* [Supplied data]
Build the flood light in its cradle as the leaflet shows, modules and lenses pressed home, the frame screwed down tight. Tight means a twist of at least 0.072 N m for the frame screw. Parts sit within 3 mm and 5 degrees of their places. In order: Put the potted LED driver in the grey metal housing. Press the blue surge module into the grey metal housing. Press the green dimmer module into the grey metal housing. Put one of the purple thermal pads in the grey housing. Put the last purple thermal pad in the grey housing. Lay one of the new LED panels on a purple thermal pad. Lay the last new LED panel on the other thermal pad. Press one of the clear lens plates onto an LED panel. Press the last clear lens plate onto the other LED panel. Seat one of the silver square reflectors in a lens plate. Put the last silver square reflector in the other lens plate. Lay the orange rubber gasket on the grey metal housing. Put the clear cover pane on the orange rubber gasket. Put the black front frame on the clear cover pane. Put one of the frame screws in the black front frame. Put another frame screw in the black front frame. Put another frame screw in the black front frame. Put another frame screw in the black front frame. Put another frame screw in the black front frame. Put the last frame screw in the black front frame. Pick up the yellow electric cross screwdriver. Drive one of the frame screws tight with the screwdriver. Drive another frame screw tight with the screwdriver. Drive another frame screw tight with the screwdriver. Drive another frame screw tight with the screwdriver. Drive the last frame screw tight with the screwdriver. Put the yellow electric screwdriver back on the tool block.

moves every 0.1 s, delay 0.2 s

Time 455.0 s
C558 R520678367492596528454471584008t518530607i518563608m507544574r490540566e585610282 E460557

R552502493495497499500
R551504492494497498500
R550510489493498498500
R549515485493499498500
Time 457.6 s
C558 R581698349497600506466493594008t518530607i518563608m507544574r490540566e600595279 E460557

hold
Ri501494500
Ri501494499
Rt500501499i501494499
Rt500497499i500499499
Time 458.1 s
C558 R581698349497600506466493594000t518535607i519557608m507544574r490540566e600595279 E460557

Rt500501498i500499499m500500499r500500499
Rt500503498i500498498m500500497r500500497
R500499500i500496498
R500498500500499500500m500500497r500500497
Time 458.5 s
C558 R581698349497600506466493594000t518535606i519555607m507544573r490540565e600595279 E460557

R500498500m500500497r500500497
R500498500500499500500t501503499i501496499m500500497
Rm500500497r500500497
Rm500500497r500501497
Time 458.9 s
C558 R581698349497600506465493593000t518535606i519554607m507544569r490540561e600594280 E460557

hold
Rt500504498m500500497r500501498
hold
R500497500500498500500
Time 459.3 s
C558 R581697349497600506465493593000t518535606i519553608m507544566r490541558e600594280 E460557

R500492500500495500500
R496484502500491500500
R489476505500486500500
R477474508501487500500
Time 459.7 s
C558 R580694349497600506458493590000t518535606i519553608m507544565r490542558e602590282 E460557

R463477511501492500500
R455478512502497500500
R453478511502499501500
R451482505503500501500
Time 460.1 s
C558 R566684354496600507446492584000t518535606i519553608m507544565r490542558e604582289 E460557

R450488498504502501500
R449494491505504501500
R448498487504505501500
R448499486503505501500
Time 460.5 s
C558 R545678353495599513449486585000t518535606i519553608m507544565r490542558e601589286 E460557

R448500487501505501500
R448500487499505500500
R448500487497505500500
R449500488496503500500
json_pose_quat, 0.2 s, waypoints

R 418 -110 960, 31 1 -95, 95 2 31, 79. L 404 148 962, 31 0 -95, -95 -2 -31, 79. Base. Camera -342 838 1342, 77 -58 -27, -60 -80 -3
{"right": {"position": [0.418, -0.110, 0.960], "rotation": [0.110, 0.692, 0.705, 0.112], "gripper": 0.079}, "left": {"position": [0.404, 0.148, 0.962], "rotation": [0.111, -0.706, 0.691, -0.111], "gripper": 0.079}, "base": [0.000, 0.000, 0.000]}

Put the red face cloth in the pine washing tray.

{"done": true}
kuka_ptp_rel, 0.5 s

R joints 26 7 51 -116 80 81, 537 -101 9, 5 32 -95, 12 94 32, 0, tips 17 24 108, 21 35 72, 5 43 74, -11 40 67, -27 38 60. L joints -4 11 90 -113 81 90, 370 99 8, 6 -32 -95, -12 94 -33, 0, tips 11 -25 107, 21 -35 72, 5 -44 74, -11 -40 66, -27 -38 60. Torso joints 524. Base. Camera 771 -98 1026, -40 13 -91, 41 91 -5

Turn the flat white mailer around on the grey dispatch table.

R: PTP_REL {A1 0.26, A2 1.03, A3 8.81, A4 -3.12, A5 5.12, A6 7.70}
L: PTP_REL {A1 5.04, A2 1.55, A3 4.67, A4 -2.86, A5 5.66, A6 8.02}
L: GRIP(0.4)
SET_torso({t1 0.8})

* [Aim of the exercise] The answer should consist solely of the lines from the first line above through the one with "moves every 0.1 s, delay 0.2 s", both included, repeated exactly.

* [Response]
Build the flood light in its cradle as the leaflet shows, modules and lenses pressed home, the frame screwed down tight. Tight means a twist of at least 0.072 N m for the frame screw. Parts sit within 3 mm and 5 degrees of their places. In order: Put the potted LED driver in the grey metal housing. Press the blue surge module into the grey metal housing. Press the green dimmer module into the grey metal housing. Put one of the purple thermal pads in the grey housing. Put the last purple thermal pad in the grey housing. Lay one of the new LED panels on a purple thermal pad. Lay the last new LED panel on the other thermal pad. Press one of the clear lens plates onto an LED panel. Press the last clear lens plate onto the other LED panel. Seat one of the silver square reflectors in a lens plate. Put the last silver square reflector in the other lens plate. Lay the orange rubber gasket on the grey metal housing. Put the clear cover pane on the orange rubber gasket. Put the black front frame on the clear cover pane. Put one of the frame screws in the black front frame. Put another frame screw in the black front frame. Put another frame screw in the black front frame. Put another frame screw in the black front frame. Put another frame screw in the black front frame. Put the last frame screw in the black front frame. Pick up the yellow electric cross screwdriver. Drive one of the frame screws tight with the screwdriver. Drive another frame screw tight with the screwdriver. Drive another frame screw tight with the screwdriver. Drive another frame screw tight with the screwdriver. Drive the last frame screw tight with the screwdriver. Put the yellow electric screwdriver back on the tool block.

moves every 0.1 s, delay 0.2 s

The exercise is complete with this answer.